Sin embargo, hubo llamados a las otras fuerzas políticas que se oponen al expresidente para sumarse a un gran frente electoral. No prosperaron, aunque el exmandatario Abdala Bucaram Ortiz sí retiró su candidatura presidencial.

La alianza de Lasso y Nebot, no obstante, sí alcanzó para que el primero se confirmara como el favorito de la derecha para llegar a un posible balotaje.

En una entrevista a fin de año, Nebot defendió nuevamente su alianza con Lasso y planteó la estrategia de su campaña: plantear una continuidad entre Correa y Lenin Moreno -su delfín en 2017 que rompió una vez que llegó al poder y se alió con la derecha-, y distanciarse del criticado e impopular Gobierno saliente.

«Aquí lo importante es evitar que el desastre continúe», sentenció Nebot.

Por la misma época y con la misma estrategia, Lasso sintetizó la elección que tendrán los ecuatorianos en las urnas: «Ecuador tiene dos opciones. Seguir retrocediendo por el camino del correísmo con su heredero Lenín Moreno y su pretendido candidato Arauz… o puede escoger el camino de la prosperidad y el progreso que representamos nosotros.»

Con un sentido opuesto pero la misma centralidad se construyó la campaña del candidato del correismo, el joven economista y exministro Andrés Arauz.

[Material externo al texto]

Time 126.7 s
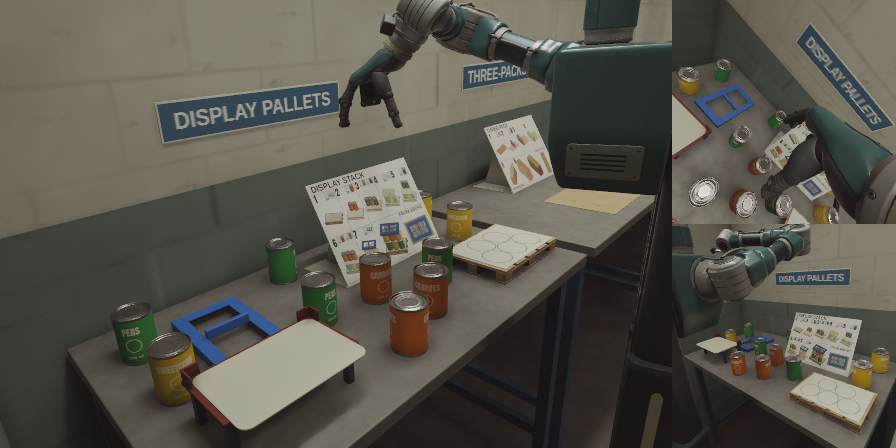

«Nuestra versión del correísmo también gira en torno a la figura de Correa y reivindica los diez años de Revolución Ciudadana como un momento de democratización, de mayor soberanía y prosperidad económica. Frente al desastre nacional, incluso antes de la pandemia, Correa moviliza a quienes están a favor y quienes están en contra», explicó Long.

En la misma línea, la gobernadora de la segunda provincia más poblada del país, Pichincha, Paola Pabón, manifestó que «Correa es uno de los personajes políticos que más marcó la historia y política ecuatorianas. Y ahora con mucha más razón, porque en el clima electoral la gente recuerda 10 años de estabilidad y progreso, y los compara con los cuatro años de un régimen que prioriza la banca, sectores importadores y organismos multilaterales».

Desde que la ruptura del partido político fundado por Correa en 2006, Alianza País, se hizo pública y la fuerza quedó en manos del ahora presidente Moreno, Correa encontró múltiples obstáculos para presentarse como candidato en una lista que representara a Revolución Ciudadana, su movimiento político.

Para Franklin Ramírez, profesor del Departamento de Estudios Políticos de Flacso Ecuador, el correísmo está retornando a la estrategia de construcción de poder que le funcionó en sus primeros años.

«Está volviendo a hacer lo que supo hacer en su comienzo, pero en condiciones mucho más frágiles, con menores recursos, con un relevo dirigencial forzado, con un comando electoral que opera por Zoom, pero con unos núcleos organizativos territoriales que son los que soportan la campaña», explicó a OmRadio.ar Ramírez.

En enero de 2018 Correa anunció que dejaba Alianza País y a partir de ese momento, además de librar una batalla contra la deslegitimación mediática, se enfrentó a denuncias por casos de corrupción, una condena y hasta dos pedidos fallidos desde Ecuador para obtener una orden de captura internacional.

Además, tuvo que buscar una y otra vez partidos y alianzas políticas que dieran asilo al movimiento correísta para competir en las urnas y reconstruirse.

«En esas circunstancias el aparato correísta queda reducido, pero hay una destreza instalada que se ha activado fácilmente en torno a la imagen de Correa, que es fundamental. El partido Alianza País tenía la lista 35, se la sacaron; después fue la 5 (Fuerza Compromiso Social, FCS), se la quitaron, y terminó siendo la lista 1 hace dos meses (Movimiento Centro Democrático)», explicó Ramírez.

«La estrategia del correísmo es decir que la 1 es la lista de Correa. Porque, incluso si tuvieran el partido más aceitado, en estas condiciones no tienen otra forma de conectar el nuevo color y número del partido con la voluntad de votar de la ciudadanía. Correa es un piso y un techo, pero es el único recurso cierto que tiene el correísmo para poder mantener el voto de su militancia», agregó.